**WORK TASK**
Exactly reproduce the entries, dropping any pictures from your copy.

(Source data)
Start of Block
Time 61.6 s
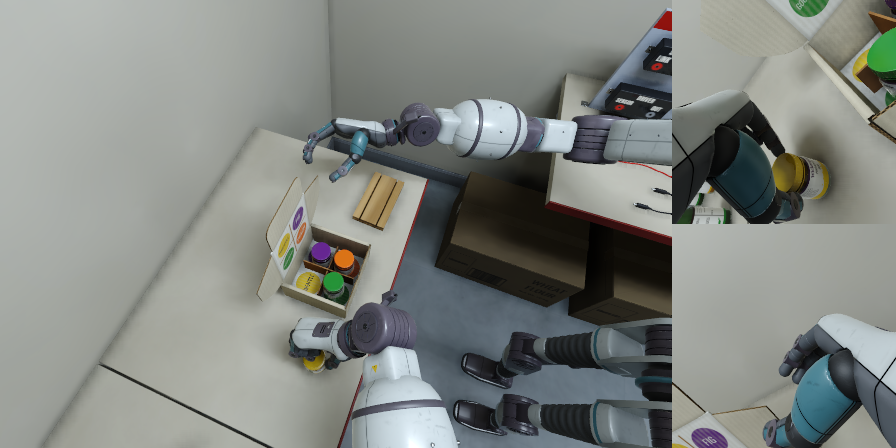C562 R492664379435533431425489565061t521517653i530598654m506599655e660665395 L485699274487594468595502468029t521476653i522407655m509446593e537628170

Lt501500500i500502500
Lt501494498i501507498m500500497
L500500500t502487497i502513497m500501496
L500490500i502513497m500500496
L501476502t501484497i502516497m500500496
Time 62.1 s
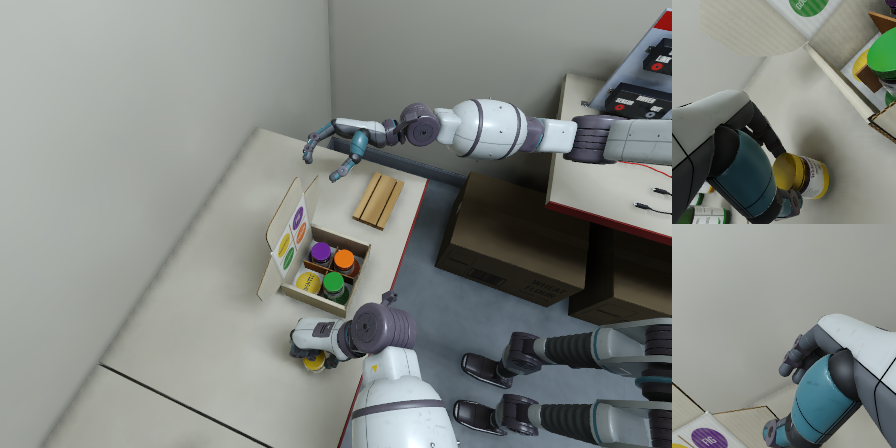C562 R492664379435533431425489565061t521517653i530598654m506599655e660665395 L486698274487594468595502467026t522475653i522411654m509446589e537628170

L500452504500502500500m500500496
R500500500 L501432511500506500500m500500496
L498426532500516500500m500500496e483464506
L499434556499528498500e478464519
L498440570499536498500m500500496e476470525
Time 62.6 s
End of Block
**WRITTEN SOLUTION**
Time 61.6 s
C562 R492664379435533431425489565061t521517653i530598654m506599655e660665395 L485699274487594468595502468029t521476653i522407655m509446593e537628170

Lt501500500i500502500
Lt501494498i501507498m500500497
L500500500t502487497i502513497m500501496
L500490500i502513497m500500496
L501476502t501484497i502516497m500500496
Time 62.1 s
C562 R492664379435533431425489565061t521517653i530598654m506599655e660665395 L486698274487594468595502467026t522475653i522411654m509446589e537628170

L500452504500502500500m500500496
R500500500 L501432511500506500500m500500496
L498426532500516500500m500500496e483464506
L499434556499528498500e478464519
L498440570499536498500m500500496e476470525
Time 62.6 s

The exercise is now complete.